Notice that using a CSV file generated with an old version of the engine is inherently risky: for instance if we changed 
the ``ParametricProbabilisticRupture`` class or the ``PlanarSurface`` classes in an incompatible way with the past, then 
a scenario calculation starting with the CSV would give different results in the new version of the engine. We never 
changed the rupture classes or the surface classes, but we changed the seed algorithm often, and that too would cause 
different numbers to be generated (hopefully, statistically consistent). A bug fix or change of logic in the calculator 
can also change the numbers across engine versions.

``max_sites_disagg``
--------------------

There is a parameter in the *job.ini* called ``max_sites_disagg``, with a default value of 10. This parameter controls 
the maximum number of sites on which it is possible to run a disaggregation. If you need to run a disaggregation on a 
large number of sites you will have to increase that parameter. Notice that there are technical limits: trying to 
disaggregate 100 sites will likely succeed, trying to disaggregate 100,000 sites will most likely cause your system to 
go out of memory or out of disk space, and the calculation will be terribly slow. If you have a really large number of 
sites to disaggregate, you will have to split the calculation and it will be challenging to complete all the 
subcalculations.

The parameter ``max_sites_disagg`` is extremely important not only for disaggregation, but also for classical 
calculations. Depending on its value and then number of sites (``N``) your calculation can be in the few sites regime 
or the many sites regime.

In the few sites regime (``N <= max_sites_disagg``) the engine stores information for each rupture in the model (in 
particular the distances for each site) and therefore uses more disk space.
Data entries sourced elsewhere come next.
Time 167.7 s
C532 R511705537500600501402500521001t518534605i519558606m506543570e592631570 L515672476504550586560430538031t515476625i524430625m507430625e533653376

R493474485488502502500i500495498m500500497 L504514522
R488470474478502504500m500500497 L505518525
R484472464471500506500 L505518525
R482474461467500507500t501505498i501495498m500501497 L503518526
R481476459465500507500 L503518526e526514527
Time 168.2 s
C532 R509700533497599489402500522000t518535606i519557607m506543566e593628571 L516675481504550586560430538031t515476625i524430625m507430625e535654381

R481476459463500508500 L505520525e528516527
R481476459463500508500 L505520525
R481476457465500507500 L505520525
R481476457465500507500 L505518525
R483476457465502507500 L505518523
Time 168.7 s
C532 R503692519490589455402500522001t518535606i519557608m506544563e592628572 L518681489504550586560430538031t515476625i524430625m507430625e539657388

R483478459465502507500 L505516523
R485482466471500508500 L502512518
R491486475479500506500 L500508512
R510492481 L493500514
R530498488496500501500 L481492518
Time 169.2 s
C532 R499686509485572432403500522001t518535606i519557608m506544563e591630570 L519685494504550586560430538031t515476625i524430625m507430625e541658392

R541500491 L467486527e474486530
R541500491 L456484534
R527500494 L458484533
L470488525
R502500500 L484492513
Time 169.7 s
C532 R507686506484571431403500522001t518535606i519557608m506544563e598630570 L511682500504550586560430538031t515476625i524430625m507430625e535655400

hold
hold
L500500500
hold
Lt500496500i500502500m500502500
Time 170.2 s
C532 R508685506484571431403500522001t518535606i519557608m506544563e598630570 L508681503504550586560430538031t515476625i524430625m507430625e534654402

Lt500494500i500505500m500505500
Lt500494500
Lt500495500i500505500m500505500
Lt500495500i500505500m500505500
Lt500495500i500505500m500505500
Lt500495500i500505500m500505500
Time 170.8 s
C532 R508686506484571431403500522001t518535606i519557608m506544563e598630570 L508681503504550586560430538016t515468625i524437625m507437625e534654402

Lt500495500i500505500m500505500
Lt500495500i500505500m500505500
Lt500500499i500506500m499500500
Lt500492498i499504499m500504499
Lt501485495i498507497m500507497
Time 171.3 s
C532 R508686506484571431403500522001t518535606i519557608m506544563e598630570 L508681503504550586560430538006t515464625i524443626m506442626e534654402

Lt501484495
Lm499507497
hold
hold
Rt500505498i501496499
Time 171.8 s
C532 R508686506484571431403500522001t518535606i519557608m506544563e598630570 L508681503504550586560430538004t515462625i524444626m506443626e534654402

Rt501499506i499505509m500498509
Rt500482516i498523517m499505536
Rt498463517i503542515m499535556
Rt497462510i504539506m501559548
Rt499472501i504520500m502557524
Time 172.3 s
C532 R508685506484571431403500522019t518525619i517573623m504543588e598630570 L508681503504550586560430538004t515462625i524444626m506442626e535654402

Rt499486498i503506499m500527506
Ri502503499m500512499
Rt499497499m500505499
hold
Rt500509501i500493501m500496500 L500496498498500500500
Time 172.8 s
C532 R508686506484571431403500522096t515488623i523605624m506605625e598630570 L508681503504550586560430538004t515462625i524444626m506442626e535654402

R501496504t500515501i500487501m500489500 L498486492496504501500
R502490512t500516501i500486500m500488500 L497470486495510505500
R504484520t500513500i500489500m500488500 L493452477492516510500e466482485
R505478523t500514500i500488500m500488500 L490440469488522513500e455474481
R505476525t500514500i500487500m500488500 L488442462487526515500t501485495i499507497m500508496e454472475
The problem is mitigated since the engine 
uses a relatively aggressive strategy to collapse ruptures, but that requires more RAM available.

In the many sites regime (``N > max_sites_disagg``) the engine does not store rupture information (otherwise it would 
immediately run out of disk space, since typical hazard models have tens of millions of ruptures) and uses a much less 
aggressive strategy to collapse ruptures, which has the advantage of requiring less RAM.